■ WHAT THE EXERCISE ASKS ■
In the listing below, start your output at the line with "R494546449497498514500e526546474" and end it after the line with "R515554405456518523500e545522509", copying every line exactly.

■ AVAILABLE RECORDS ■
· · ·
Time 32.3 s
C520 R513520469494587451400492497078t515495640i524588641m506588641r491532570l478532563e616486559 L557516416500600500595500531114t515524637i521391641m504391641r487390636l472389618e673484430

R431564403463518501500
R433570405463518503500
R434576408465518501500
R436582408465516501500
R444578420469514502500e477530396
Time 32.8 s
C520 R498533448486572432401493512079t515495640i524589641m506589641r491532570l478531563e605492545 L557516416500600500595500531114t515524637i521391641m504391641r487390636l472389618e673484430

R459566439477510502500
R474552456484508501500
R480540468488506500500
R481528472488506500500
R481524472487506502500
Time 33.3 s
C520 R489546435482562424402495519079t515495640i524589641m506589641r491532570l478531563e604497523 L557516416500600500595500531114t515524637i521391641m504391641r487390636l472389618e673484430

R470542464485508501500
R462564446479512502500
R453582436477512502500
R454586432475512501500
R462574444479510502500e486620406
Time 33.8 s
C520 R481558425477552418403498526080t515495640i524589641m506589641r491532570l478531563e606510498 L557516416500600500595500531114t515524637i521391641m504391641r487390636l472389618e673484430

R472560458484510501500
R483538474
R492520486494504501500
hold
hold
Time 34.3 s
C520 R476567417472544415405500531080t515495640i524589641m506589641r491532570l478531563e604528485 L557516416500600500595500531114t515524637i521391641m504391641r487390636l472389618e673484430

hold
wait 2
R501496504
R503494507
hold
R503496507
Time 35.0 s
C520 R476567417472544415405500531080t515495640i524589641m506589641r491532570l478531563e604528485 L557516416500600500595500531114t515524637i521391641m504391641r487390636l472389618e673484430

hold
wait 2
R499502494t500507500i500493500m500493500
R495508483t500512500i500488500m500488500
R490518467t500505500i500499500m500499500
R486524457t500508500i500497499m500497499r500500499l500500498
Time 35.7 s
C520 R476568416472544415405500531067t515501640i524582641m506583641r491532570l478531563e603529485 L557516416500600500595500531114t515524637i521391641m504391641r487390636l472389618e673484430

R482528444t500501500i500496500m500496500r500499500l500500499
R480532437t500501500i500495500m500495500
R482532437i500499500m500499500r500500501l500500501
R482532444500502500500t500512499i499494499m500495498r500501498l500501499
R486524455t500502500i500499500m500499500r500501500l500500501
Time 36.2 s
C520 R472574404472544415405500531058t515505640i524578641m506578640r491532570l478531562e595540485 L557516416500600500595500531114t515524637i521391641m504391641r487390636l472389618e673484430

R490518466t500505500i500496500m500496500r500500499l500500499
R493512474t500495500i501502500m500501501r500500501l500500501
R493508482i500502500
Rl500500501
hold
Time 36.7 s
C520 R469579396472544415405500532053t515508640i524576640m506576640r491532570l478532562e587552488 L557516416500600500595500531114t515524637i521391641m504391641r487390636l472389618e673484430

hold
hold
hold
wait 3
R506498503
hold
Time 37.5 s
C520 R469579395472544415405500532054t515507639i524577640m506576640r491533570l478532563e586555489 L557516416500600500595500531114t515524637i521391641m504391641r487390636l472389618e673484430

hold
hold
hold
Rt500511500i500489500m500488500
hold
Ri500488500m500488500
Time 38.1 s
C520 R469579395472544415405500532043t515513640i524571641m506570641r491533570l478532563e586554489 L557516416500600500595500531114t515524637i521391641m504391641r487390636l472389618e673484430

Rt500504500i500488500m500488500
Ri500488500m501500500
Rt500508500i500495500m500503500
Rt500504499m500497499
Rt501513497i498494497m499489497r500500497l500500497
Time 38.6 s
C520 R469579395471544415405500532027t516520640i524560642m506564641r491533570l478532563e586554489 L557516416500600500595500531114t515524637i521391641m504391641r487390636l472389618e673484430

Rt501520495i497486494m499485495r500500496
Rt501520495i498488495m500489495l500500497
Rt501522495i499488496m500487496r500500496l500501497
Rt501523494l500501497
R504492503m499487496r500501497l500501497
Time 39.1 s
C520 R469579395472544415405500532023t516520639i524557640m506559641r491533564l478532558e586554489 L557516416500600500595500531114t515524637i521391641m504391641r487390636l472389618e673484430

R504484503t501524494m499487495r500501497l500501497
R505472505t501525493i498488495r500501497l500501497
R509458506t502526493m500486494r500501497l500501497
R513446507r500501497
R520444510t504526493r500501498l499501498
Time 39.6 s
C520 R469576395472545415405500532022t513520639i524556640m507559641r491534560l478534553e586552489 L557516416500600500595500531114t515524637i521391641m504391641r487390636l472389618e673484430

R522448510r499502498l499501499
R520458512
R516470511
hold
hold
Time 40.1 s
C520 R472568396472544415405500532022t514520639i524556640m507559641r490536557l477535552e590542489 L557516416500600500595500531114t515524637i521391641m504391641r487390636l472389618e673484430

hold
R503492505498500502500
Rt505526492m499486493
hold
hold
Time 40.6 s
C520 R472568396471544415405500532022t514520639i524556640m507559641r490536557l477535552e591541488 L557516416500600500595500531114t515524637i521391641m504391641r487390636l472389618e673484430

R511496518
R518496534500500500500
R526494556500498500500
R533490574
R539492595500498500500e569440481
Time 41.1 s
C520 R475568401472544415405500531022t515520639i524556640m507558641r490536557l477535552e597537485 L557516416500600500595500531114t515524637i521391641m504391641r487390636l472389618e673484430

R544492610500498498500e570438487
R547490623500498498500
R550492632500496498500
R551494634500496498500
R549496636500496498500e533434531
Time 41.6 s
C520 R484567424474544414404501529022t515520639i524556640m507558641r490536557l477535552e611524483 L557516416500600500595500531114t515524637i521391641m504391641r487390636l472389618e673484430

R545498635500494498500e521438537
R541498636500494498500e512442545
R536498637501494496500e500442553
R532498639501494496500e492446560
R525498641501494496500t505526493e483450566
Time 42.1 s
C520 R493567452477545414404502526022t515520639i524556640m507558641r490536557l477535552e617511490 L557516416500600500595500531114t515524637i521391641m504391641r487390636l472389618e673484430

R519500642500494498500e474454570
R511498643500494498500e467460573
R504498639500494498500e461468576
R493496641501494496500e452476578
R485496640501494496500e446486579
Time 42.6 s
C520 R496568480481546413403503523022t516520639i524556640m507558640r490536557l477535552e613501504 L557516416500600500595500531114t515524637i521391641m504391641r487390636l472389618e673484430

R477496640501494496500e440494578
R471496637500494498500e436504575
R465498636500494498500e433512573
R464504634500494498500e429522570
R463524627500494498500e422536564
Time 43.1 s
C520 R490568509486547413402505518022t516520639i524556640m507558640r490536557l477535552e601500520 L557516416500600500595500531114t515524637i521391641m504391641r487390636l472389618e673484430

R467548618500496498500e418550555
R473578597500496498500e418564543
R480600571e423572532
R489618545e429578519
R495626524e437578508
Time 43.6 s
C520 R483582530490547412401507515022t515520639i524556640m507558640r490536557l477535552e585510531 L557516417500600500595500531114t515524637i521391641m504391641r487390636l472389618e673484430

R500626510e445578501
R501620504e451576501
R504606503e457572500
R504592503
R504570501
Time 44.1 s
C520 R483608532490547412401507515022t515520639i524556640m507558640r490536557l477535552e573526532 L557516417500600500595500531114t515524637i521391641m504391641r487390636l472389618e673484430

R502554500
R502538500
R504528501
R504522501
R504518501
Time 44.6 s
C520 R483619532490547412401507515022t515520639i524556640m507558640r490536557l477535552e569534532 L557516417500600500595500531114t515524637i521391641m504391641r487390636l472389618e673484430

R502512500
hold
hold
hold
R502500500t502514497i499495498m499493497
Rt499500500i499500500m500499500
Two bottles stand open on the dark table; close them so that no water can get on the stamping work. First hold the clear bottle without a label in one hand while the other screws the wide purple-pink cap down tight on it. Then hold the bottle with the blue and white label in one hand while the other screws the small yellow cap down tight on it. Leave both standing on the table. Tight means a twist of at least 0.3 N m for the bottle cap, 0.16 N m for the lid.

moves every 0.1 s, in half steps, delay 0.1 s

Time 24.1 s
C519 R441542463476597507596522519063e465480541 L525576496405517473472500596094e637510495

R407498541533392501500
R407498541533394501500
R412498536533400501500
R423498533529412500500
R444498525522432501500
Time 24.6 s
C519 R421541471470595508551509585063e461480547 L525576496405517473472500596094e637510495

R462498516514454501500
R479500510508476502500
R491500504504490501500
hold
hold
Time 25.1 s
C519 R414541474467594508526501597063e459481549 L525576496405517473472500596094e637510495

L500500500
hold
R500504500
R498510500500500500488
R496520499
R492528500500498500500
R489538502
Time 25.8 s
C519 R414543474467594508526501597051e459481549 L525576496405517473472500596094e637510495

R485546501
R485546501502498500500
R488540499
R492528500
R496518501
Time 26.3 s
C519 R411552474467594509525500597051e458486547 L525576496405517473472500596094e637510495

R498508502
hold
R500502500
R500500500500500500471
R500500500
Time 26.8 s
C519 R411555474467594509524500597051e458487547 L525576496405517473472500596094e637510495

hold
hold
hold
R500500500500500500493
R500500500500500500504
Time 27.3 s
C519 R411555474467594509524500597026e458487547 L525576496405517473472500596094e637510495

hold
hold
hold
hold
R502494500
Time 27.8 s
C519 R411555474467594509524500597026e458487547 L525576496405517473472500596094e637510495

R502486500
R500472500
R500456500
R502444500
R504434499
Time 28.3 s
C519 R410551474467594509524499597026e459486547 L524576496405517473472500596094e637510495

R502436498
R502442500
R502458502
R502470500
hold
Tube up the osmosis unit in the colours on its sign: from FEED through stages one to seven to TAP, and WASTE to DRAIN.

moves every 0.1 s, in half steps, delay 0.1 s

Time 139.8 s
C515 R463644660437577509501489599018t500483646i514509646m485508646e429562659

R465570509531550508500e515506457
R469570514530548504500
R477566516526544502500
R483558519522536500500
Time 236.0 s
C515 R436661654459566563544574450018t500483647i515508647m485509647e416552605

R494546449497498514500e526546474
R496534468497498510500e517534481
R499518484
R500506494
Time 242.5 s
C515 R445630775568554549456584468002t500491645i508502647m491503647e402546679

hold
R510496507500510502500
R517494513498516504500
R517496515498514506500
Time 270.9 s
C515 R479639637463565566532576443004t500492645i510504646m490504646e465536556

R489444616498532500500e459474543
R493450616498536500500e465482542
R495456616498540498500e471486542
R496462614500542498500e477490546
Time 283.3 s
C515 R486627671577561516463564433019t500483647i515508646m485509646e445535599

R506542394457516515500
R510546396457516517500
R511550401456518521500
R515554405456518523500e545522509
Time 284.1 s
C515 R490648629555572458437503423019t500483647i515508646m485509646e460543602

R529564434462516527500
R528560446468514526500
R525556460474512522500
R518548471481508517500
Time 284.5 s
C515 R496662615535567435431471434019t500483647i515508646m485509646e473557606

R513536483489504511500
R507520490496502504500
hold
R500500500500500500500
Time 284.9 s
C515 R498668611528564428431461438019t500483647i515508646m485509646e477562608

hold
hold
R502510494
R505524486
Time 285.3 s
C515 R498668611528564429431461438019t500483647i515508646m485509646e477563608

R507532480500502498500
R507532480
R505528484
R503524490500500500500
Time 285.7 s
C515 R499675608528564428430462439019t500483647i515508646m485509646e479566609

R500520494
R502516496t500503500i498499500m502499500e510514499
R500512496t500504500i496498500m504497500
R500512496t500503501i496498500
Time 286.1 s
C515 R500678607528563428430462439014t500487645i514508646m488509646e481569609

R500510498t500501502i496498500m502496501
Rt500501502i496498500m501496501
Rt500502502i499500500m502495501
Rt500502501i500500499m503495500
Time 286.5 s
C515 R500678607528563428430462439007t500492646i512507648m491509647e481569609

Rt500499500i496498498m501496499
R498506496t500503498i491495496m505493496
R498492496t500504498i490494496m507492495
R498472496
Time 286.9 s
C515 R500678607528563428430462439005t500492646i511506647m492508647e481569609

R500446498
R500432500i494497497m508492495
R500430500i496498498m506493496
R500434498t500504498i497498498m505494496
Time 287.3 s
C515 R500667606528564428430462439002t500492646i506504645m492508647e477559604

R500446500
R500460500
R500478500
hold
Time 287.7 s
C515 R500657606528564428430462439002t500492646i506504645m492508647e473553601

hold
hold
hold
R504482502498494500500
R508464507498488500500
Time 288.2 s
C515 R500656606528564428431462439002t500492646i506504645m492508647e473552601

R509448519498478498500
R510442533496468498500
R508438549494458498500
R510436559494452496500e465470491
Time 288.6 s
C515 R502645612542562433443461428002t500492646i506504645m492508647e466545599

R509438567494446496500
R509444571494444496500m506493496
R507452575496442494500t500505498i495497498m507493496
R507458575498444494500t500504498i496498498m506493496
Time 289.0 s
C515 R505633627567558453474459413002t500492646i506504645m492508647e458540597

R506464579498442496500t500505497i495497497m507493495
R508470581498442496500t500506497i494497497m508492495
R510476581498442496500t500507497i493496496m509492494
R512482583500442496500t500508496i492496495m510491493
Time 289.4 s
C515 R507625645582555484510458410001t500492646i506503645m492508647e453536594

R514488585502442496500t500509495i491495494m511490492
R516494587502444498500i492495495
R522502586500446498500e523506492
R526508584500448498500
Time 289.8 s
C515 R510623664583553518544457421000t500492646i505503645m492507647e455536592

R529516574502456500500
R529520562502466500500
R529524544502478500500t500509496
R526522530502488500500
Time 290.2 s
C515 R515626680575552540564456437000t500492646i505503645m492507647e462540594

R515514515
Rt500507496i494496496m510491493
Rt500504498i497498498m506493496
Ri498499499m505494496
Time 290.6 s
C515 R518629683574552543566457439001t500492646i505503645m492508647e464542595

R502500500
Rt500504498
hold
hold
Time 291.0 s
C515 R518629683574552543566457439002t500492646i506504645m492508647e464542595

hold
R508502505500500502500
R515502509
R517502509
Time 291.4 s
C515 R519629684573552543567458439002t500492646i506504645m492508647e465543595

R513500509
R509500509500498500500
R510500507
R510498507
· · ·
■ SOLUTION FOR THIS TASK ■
R494546449497498514500e526546474
R496534468497498510500e517534481
R499518484
R500506494
Time 242.5 s
C515 R445630775568554549456584468002t500491645i508502647m491503647e402546679

hold
R510496507500510502500
R517494513498516504500
R517496515498514506500
Time 270.9 s
C515 R479639637463565566532576443004t500492645i510504646m490504646e465536556

R489444616498532500500e459474543
R493450616498536500500e465482542
R495456616498540498500e471486542
R496462614500542498500e477490546
Time 283.3 s
C515 R486627671577561516463564433019t500483647i515508646m485509646e445535599

R506542394457516515500
R510546396457516517500
R511550401456518521500
R515554405456518523500e545522509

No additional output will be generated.